TransFusion: Cross-view Fusion with Transformer for 3D Human Pose Estimation

Estimating the 2D human poses in each view is typically the first step in calibrated multi-view 3D pose estimation. But the performance of 2D pose detectors suffers from challenging situations such as occlusions and oblique viewing angles. To address these challenges, previous works derive point-to-point correspondences between different views from epipolar geometry and utilize the correspondences to merge prediction heatmaps or feature representations. Instead of post-prediction merge/calibration, here we introduce a transformer framework for multi-view 3D pose estimation, aiming at directly improving individual 2D predictors by integrating information from different views. Inspired by previous multi-modal transformers, we design a unified transformer architecture, named TransFusion, to fuse cues from both current views and neighboring views. Moreover, we propose the concept of epipolar field to encode 3D positional information into the transformer model. The 3D position encoding guided by the epipolar field provides an efficient way of encoding correspondences between pixels of different views. Experiments on Human 3.6M and Ski-Pose show that our method is more efficient and has consistent improvements compared to other fusion methods. Specifically, we achieve 25.8 mm MPJPE on Human 3.6M with only 5M parameters on 256 x 256 resolution.

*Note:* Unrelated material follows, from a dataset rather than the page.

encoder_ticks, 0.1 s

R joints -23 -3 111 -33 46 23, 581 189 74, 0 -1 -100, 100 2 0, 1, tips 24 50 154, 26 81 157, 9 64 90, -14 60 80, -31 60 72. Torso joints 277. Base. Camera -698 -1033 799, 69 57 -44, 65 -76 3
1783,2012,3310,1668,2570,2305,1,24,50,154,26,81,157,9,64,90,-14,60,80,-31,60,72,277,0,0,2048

翻译：估计每个视图中的 2D 人姿势通常都是校准多视图 3D 3D 显示估计的第一步。但2D 显示探测器的性能存在挑战性的情况,例如隐蔽和倾斜的观察角度。为了应对这些挑战,以往的工程在上极地几何不同观点之间产生点对点对应,并利用对应法将3D 位置信息编码到变异模型中。这里我们引入了多视图 3D 显示估计的变异框架,目的是通过整合不同观点的信息,直接改进个人 2D 预测器。在以往多模式变异器的启发下,我们设计了一个统一的变异器结构,名为 TransFusion,以结合当前观点和相邻观点的导线。此外,我们提出了将3D 定位信息编码到变异器模型中的上。由子字段指导的 3D 位置编码为多种观点之间的编码提供了有效的方法。人类3. 3M 和 Ski-Pose 3D 预测器的实验由以前的多式变异的变码组成。在25M M 中,我们的方法上只有更高效和一致的方法。